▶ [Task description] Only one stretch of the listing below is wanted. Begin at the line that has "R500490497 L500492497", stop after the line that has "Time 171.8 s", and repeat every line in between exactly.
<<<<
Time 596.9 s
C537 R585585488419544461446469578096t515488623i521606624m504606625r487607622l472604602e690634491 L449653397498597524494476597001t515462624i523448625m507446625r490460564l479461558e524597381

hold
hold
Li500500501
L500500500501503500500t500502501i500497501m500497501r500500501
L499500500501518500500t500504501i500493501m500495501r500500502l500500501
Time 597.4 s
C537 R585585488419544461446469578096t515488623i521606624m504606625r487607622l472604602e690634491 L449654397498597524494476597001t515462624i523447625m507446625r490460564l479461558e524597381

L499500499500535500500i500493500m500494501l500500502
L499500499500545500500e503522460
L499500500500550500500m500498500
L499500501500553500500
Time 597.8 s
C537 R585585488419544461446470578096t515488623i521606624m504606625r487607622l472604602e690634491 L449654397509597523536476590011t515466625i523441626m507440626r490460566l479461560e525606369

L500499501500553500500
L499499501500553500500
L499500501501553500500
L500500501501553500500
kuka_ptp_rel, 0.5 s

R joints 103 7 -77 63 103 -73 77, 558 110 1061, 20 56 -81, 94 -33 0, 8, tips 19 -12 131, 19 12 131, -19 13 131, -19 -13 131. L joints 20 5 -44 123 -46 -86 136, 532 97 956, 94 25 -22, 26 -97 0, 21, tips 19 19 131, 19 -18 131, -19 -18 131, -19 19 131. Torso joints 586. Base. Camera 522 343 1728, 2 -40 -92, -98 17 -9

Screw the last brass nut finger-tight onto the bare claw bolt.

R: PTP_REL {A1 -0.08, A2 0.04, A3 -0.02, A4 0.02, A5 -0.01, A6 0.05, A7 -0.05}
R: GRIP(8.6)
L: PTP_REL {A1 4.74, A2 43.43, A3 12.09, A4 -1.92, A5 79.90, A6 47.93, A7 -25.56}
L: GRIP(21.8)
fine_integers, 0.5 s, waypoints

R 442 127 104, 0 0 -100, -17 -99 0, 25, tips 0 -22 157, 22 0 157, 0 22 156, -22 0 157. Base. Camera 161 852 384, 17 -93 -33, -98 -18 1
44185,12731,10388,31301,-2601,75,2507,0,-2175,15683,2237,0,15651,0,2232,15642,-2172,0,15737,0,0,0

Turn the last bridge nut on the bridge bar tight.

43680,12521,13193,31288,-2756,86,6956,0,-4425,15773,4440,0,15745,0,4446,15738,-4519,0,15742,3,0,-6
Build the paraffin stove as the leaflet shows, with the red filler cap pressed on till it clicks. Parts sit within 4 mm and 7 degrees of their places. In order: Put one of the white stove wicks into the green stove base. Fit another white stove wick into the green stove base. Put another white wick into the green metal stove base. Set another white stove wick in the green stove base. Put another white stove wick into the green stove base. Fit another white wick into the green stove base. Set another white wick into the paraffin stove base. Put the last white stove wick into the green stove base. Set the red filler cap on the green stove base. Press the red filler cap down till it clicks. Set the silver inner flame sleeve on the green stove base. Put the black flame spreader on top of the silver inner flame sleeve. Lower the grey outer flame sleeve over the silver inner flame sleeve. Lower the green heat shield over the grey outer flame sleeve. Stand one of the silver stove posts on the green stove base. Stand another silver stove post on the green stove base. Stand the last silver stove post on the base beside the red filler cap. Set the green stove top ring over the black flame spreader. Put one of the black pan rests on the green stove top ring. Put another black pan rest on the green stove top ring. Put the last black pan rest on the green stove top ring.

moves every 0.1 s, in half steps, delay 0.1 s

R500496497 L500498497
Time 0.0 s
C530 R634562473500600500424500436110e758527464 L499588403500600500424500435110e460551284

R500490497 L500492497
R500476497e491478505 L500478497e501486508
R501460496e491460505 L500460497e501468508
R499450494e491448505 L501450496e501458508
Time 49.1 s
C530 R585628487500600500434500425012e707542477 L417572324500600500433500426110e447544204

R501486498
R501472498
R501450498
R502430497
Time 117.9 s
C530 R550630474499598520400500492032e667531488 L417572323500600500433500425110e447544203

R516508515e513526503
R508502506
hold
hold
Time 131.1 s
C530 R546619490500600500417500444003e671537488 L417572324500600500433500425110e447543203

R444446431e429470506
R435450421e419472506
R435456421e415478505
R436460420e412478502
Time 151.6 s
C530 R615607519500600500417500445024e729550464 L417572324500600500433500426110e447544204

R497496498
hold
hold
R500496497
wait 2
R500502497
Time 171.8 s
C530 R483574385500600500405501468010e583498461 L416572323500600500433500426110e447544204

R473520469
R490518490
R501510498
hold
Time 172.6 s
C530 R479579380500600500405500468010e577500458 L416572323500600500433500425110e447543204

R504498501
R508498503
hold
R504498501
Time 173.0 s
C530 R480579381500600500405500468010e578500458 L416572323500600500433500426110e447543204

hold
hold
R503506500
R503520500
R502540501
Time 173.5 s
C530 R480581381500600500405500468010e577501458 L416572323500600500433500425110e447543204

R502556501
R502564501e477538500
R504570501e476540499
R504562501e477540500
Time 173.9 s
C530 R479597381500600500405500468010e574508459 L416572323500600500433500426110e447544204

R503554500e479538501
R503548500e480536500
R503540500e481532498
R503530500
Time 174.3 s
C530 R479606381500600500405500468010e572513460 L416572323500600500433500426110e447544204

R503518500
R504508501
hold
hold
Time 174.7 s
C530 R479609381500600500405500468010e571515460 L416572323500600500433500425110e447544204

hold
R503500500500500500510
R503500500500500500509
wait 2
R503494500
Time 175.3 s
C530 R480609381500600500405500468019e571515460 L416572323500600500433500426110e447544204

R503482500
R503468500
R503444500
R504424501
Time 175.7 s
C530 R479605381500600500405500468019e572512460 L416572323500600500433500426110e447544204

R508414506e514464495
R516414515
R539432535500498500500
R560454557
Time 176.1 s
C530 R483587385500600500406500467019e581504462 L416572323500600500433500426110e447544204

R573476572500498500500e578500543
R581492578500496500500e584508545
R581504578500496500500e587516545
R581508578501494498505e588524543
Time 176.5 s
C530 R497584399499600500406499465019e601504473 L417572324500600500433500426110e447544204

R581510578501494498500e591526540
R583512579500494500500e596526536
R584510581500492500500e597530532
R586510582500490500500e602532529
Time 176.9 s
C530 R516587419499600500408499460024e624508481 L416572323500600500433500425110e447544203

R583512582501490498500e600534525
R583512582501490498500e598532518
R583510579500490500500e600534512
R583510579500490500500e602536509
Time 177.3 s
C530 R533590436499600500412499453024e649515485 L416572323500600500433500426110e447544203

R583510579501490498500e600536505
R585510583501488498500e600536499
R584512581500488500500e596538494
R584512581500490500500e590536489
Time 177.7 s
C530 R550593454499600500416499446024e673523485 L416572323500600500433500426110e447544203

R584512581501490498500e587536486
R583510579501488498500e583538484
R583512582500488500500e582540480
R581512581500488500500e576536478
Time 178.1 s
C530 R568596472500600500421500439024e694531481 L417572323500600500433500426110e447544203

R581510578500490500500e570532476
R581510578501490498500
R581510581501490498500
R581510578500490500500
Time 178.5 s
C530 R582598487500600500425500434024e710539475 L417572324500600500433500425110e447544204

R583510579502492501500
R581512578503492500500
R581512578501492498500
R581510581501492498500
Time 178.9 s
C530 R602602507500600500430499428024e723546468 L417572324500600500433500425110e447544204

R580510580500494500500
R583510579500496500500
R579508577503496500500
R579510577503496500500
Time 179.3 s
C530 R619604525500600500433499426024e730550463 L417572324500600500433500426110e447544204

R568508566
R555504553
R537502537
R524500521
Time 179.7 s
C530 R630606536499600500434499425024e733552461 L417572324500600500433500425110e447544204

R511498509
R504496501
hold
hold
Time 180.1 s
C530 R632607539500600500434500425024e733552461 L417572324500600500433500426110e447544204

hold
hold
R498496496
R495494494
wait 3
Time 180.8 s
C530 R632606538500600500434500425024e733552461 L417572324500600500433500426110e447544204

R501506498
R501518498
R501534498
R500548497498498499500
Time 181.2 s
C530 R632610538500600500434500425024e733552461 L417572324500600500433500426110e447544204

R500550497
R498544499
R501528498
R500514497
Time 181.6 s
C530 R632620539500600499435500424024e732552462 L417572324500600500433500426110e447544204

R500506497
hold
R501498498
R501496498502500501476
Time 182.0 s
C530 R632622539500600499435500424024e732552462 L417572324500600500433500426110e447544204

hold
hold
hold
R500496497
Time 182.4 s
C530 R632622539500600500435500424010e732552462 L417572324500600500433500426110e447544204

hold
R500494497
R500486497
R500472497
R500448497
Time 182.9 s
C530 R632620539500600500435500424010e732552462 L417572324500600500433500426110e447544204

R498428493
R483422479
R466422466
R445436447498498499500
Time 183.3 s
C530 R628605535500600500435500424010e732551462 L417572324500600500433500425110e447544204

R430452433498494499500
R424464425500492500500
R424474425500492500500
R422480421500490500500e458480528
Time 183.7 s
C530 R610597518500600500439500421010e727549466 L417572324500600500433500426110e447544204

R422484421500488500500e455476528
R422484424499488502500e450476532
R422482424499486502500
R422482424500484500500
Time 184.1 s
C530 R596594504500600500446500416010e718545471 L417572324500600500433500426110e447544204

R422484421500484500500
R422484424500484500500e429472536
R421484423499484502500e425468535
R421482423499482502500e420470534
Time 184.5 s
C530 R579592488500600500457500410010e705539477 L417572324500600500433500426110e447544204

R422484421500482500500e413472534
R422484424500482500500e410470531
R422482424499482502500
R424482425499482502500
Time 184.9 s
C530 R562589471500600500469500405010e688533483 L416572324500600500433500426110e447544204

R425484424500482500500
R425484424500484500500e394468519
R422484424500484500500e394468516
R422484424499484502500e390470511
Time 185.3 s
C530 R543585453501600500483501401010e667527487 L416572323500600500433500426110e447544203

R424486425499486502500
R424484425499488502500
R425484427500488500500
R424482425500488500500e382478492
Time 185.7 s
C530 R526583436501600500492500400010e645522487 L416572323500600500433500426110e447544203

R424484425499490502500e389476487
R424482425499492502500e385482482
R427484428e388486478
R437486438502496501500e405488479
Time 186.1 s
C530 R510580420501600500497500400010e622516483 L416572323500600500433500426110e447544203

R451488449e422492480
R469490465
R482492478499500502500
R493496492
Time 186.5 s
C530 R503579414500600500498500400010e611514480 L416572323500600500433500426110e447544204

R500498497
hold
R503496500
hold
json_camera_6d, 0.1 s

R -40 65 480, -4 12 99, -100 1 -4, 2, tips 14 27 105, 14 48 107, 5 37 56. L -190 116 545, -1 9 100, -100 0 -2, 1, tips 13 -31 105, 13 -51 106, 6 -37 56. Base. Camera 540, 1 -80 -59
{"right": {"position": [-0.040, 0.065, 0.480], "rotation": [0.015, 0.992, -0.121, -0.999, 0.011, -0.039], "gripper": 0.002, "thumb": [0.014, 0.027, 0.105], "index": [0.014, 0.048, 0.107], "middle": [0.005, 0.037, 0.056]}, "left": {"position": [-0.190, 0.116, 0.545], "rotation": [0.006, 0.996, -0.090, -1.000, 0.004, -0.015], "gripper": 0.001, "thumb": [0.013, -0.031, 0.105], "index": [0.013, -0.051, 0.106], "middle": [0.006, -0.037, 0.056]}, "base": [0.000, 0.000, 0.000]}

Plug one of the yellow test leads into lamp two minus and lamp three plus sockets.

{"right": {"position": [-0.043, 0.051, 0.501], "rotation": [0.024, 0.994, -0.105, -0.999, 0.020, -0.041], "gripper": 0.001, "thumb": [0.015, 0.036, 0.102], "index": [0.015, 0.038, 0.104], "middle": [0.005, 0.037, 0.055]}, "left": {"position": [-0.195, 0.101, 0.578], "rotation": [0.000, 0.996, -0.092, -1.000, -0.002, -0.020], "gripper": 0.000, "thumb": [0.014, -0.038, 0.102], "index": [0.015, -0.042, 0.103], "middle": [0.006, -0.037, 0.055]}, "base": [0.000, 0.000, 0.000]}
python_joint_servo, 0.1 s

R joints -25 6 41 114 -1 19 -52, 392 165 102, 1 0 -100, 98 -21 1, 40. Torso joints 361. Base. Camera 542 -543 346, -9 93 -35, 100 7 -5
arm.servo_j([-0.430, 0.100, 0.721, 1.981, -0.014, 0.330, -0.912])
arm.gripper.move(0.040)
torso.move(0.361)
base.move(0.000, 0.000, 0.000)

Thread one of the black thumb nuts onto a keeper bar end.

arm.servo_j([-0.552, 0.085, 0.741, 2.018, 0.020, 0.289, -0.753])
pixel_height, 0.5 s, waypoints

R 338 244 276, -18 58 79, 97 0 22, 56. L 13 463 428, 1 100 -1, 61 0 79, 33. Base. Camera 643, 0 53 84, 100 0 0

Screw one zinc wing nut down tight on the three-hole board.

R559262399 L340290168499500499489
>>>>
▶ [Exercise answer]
R500490497 L500492497
R500476497e491478505 L500478497e501486508
R501460496e491460505 L500460497e501468508
R499450494e491448505 L501450496e501458508
Time 49.1 s
C530 R585628487500600500434500425012e707542477 L417572324500600500433500426110e447544204

R501486498
R501472498
R501450498
R502430497
Time 117.9 s
C530 R550630474499598520400500492032e667531488 L417572323500600500433500425110e447544203

R516508515e513526503
R508502506
hold
hold
Time 131.1 s
C530 R546619490500600500417500444003e671537488 L417572324500600500433500425110e447543203

R444446431e429470506
R435450421e419472506
R435456421e415478505
R436460420e412478502
Time 151.6 s
C530 R615607519500600500417500445024e729550464 L417572324500600500433500426110e447544204

R497496498
hold
hold
R500496497
wait 2
R500502497
Time 171.8 s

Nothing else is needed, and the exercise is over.